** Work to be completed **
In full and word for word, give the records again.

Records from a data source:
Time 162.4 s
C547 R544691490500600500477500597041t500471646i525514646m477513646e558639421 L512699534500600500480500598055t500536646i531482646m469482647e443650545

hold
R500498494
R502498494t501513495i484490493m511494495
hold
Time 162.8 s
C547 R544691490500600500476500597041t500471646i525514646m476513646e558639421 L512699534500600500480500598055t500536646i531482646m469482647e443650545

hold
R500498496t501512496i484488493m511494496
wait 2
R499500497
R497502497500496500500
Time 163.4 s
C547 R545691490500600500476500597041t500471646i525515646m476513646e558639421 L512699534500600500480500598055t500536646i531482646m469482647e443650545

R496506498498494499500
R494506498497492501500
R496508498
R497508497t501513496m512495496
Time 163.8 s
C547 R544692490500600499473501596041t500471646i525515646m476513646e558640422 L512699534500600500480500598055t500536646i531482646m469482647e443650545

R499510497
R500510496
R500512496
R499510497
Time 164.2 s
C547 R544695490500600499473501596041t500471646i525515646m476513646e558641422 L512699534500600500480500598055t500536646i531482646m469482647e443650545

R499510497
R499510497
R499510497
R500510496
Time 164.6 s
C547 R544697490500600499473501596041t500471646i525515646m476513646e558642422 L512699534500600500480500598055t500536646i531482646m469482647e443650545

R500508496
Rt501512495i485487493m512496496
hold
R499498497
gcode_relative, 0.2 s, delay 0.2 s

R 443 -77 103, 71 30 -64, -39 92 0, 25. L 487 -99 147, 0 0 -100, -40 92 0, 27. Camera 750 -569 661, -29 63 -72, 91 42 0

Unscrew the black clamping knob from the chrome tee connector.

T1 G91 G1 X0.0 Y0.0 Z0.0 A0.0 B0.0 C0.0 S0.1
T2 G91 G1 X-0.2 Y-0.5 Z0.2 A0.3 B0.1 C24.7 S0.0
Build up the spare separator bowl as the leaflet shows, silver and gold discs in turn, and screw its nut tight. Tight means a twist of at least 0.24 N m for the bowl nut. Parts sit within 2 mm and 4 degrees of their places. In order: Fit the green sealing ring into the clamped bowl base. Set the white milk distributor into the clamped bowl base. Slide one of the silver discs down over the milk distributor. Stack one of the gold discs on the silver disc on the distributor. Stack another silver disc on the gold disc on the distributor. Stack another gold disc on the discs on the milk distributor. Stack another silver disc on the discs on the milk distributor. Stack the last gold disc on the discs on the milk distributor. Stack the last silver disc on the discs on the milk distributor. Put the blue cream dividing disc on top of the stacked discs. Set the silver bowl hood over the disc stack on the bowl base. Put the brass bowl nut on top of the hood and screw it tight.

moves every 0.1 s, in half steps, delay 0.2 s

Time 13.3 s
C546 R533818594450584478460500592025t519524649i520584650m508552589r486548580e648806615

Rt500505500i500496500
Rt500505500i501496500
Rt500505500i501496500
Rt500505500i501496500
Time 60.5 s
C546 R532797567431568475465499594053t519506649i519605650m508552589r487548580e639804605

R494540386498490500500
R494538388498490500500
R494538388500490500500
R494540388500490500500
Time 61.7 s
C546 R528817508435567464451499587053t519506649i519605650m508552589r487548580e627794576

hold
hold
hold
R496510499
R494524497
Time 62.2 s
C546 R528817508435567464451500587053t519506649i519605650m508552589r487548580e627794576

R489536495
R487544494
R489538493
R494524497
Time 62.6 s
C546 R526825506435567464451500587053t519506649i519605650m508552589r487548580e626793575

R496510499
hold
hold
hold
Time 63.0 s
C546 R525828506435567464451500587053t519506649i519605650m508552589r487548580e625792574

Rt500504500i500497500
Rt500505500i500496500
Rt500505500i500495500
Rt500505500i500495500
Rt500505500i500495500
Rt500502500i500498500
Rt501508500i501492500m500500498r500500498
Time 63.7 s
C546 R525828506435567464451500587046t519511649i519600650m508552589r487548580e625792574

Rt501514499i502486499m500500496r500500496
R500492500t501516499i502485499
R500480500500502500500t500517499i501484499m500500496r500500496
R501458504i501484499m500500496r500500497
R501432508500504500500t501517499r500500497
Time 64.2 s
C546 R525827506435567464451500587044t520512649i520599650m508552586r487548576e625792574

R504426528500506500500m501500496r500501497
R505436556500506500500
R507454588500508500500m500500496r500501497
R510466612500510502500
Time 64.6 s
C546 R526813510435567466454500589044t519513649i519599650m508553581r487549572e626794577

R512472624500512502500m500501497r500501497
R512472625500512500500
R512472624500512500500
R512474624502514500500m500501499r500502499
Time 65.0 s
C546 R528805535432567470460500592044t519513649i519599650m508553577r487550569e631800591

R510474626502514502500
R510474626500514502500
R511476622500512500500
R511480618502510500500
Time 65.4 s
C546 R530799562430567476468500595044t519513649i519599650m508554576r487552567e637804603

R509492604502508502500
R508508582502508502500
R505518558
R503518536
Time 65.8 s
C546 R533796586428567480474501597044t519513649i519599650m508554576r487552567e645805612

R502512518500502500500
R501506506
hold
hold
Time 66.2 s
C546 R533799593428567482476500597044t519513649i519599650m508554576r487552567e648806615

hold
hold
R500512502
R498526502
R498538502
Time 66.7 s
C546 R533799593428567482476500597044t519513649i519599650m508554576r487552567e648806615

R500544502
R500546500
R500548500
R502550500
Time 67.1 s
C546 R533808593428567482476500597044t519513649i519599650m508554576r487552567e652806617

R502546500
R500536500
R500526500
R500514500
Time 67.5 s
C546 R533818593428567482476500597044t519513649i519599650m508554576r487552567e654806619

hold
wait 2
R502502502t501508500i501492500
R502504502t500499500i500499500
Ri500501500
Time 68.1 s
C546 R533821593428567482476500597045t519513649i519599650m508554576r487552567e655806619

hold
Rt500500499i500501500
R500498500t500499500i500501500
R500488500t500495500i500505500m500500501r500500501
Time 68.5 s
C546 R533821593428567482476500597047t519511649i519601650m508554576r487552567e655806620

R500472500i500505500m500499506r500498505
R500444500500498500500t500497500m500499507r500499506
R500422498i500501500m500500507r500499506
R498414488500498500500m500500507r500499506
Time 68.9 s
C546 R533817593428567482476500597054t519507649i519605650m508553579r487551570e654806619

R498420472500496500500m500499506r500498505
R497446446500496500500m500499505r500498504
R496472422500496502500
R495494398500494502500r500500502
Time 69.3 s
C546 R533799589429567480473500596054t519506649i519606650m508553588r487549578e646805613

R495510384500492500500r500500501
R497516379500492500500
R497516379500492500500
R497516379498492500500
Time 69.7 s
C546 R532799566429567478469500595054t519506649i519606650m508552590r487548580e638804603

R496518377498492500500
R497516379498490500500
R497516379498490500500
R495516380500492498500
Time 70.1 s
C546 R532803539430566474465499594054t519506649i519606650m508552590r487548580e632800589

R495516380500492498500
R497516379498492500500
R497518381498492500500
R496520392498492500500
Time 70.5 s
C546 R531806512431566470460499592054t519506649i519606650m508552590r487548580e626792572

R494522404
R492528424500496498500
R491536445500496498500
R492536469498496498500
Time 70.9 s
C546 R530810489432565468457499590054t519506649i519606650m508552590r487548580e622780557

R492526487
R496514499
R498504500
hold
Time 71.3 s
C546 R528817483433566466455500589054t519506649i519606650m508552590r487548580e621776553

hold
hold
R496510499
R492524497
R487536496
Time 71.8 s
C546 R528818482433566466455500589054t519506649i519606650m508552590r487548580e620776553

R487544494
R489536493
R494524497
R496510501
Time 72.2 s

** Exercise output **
Time 162.4 s
C547 R544691490500600500477500597041t500471646i525514646m477513646e558639421 L512699534500600500480500598055t500536646i531482646m469482647e443650545

hold
R500498494
R502498494t501513495i484490493m511494495
hold
Time 162.8 s
C547 R544691490500600500476500597041t500471646i525514646m476513646e558639421 L512699534500600500480500598055t500536646i531482646m469482647e443650545

hold
R500498496t501512496i484488493m511494496
wait 2
R499500497
R497502497500496500500
Time 163.4 s
C547 R545691490500600500476500597041t500471646i525515646m476513646e558639421 L512699534500600500480500598055t500536646i531482646m469482647e443650545

R496506498498494499500
R494506498497492501500
R496508498
R497508497t501513496m512495496
Time 163.8 s
C547 R544692490500600499473501596041t500471646i525515646m476513646e558640422 L512699534500600500480500598055t500536646i531482646m469482647e443650545

R499510497
R500510496
R500512496
R499510497
Time 164.2 s
C547 R544695490500600499473501596041t500471646i525515646m476513646e558641422 L512699534500600500480500598055t500536646i531482646m469482647e443650545

R499510497
R499510497
R499510497
R500510496
Time 164.6 s
C547 R544697490500600499473501596041t500471646i525515646m476513646e558642422 L512699534500600500480500598055t500536646i531482646m469482647e443650545

R500508496
Rt501512495i485487493m512496496
hold
R499498497
gcode_relative, 0.2 s, delay 0.2 s

R 443 -77 103, 71 30 -64, -39 92 0, 25. L 487 -99 147, 0 0 -100, -40 92 0, 27. Camera 750 -569 661, -29 63 -72, 91 42 0

Unscrew the black clamping knob from the chrome tee connector.

T1 G91 G1 X0.0 Y0.0 Z0.0 A0.0 B0.0 C0.0 S0.1
T2 G91 G1 X-0.2 Y-0.5 Z0.2 A0.3 B0.1 C24.7 S0.0
Build up the spare separator bowl as the leaflet shows, silver and gold discs in turn, and screw its nut tight. Tight means a twist of at least 0.24 N m for the bowl nut. Parts sit within 2 mm and 4 degrees of their places. In order: Fit the green sealing ring into the clamped bowl base. Set the white milk distributor into the clamped bowl base. Slide one of the silver discs down over the milk distributor. Stack one of the gold discs on the silver disc on the distributor. Stack another silver disc on the gold disc on the distributor. Stack another gold disc on the discs on the milk distributor. Stack another silver disc on the discs on the milk distributor. Stack the last gold disc on the discs on the milk distributor. Stack the last silver disc on the discs on the milk distributor. Put the blue cream dividing disc on top of the stacked discs. Set the silver bowl hood over the disc stack on the bowl base. Put the brass bowl nut on top of the hood and screw it tight.

moves every 0.1 s, in half steps, delay 0.2 s

Time 13.3 s
C546 R533818594450584478460500592025t519524649i520584650m508552589r486548580e648806615

Rt500505500i500496500
Rt500505500i501496500
Rt500505500i501496500
Rt500505500i501496500
Time 60.5 s
C546 R532797567431568475465499594053t519506649i519605650m508552589r487548580e639804605

R494540386498490500500
R494538388498490500500
R494538388500490500500
R494540388500490500500
Time 61.7 s
C546 R528817508435567464451499587053t519506649i519605650m508552589r487548580e627794576

hold
hold
hold
R496510499
R494524497
Time 62.2 s
C546 R528817508435567464451500587053t519506649i519605650m508552589r487548580e627794576

R489536495
R487544494
R489538493
R494524497
Time 62.6 s
C546 R526825506435567464451500587053t519506649i519605650m508552589r487548580e626793575

R496510499
hold
hold
hold
Time 63.0 s
C546 R525828506435567464451500587053t519506649i519605650m508552589r487548580e625792574

Rt500504500i500497500
Rt500505500i500496500
Rt500505500i500495500
Rt500505500i500495500
Rt500505500i500495500
Rt500502500i500498500
Rt501508500i501492500m500500498r500500498
Time 63.7 s
C546 R525828506435567464451500587046t519511649i519600650m508552589r487548580e625792574

Rt501514499i502486499m500500496r500500496
R500492500t501516499i502485499
R500480500500502500500t500517499i501484499m500500496r500500496
R501458504i501484499m500500496r500500497
R501432508500504500500t501517499r500500497
Time 64.2 s
C546 R525827506435567464451500587044t520512649i520599650m508552586r487548576e625792574

R504426528500506500500m501500496r500501497
R505436556500506500500
R507454588500508500500m500500496r500501497
R510466612500510502500
Time 64.6 s
C546 R526813510435567466454500589044t519513649i519599650m508553581r487549572e626794577

R512472624500512502500m500501497r500501497
R512472625500512500500
R512472624500512500500
R512474624502514500500m500501499r500502499
Time 65.0 s
C546 R528805535432567470460500592044t519513649i519599650m508553577r487550569e631800591

R510474626502514502500
R510474626500514502500
R511476622500512500500
R511480618502510500500
Time 65.4 s
C546 R530799562430567476468500595044t519513649i519599650m508554576r487552567e637804603

R509492604502508502500
R508508582502508502500
R505518558
R503518536
Time 65.8 s
C546 R533796586428567480474501597044t519513649i519599650m508554576r487552567e645805612

R502512518500502500500
R501506506
hold
hold
Time 66.2 s
C546 R533799593428567482476500597044t519513649i519599650m508554576r487552567e648806615

hold
hold
R500512502
R498526502
R498538502
Time 66.7 s
C546 R533799593428567482476500597044t519513649i519599650m508554576r487552567e648806615

R500544502
R500546500
R500548500
R502550500
Time 67.1 s
C546 R533808593428567482476500597044t519513649i519599650m508554576r487552567e652806617

R502546500
R500536500
R500526500
R500514500
Time 67.5 s
C546 R533818593428567482476500597044t519513649i519599650m508554576r487552567e654806619

hold
wait 2
R502502502t501508500i501492500
R502504502t500499500i500499500
Ri500501500
Time 68.1 s
C546 R533821593428567482476500597045t519513649i519599650m508554576r487552567e655806619

hold
Rt500500499i500501500
R500498500t500499500i500501500
R500488500t500495500i500505500m500500501r500500501
Time 68.5 s
C546 R533821593428567482476500597047t519511649i519601650m508554576r487552567e655806620

R500472500i500505500m500499506r500498505
R500444500500498500500t500497500m500499507r500499506
R500422498i500501500m500500507r500499506
R498414488500498500500m500500507r500499506
Time 68.9 s
C546 R533817593428567482476500597054t519507649i519605650m508553579r487551570e654806619

R498420472500496500500m500499506r500498505
R497446446500496500500m500499505r500498504
R496472422500496502500
R495494398500494502500r500500502
Time 69.3 s
C546 R533799589429567480473500596054t519506649i519606650m508553588r487549578e646805613

R495510384500492500500r500500501
R497516379500492500500
R497516379500492500500
R497516379498492500500
Time 69.7 s
C546 R532799566429567478469500595054t519506649i519606650m508552590r487548580e638804603

R496518377498492500500
R497516379498490500500
R497516379498490500500
R495516380500492498500
Time 70.1 s
C546 R532803539430566474465499594054t519506649i519606650m508552590r487548580e632800589

R495516380500492498500
R497516379498492500500
R497518381498492500500
R496520392498492500500
Time 70.5 s
C546 R531806512431566470460499592054t519506649i519606650m508552590r487548580e626792572

R494522404
R492528424500496498500
R491536445500496498500
R492536469498496498500
Time 70.9 s
C546 R530810489432565468457499590054t519506649i519606650m508552590r487548580e622780557

R492526487
R496514499
R498504500
hold
Time 71.3 s
C546 R528817483433566466455500589054t519506649i519606650m508552590r487548580e621776553

hold
hold
R496510499
R492524497
R487536496
Time 71.8 s
C546 R528818482433566466455500589054t519506649i519606650m508552590r487548580e620776553

R487544494
R489536493
R494524497
R496510501
Time 72.2 s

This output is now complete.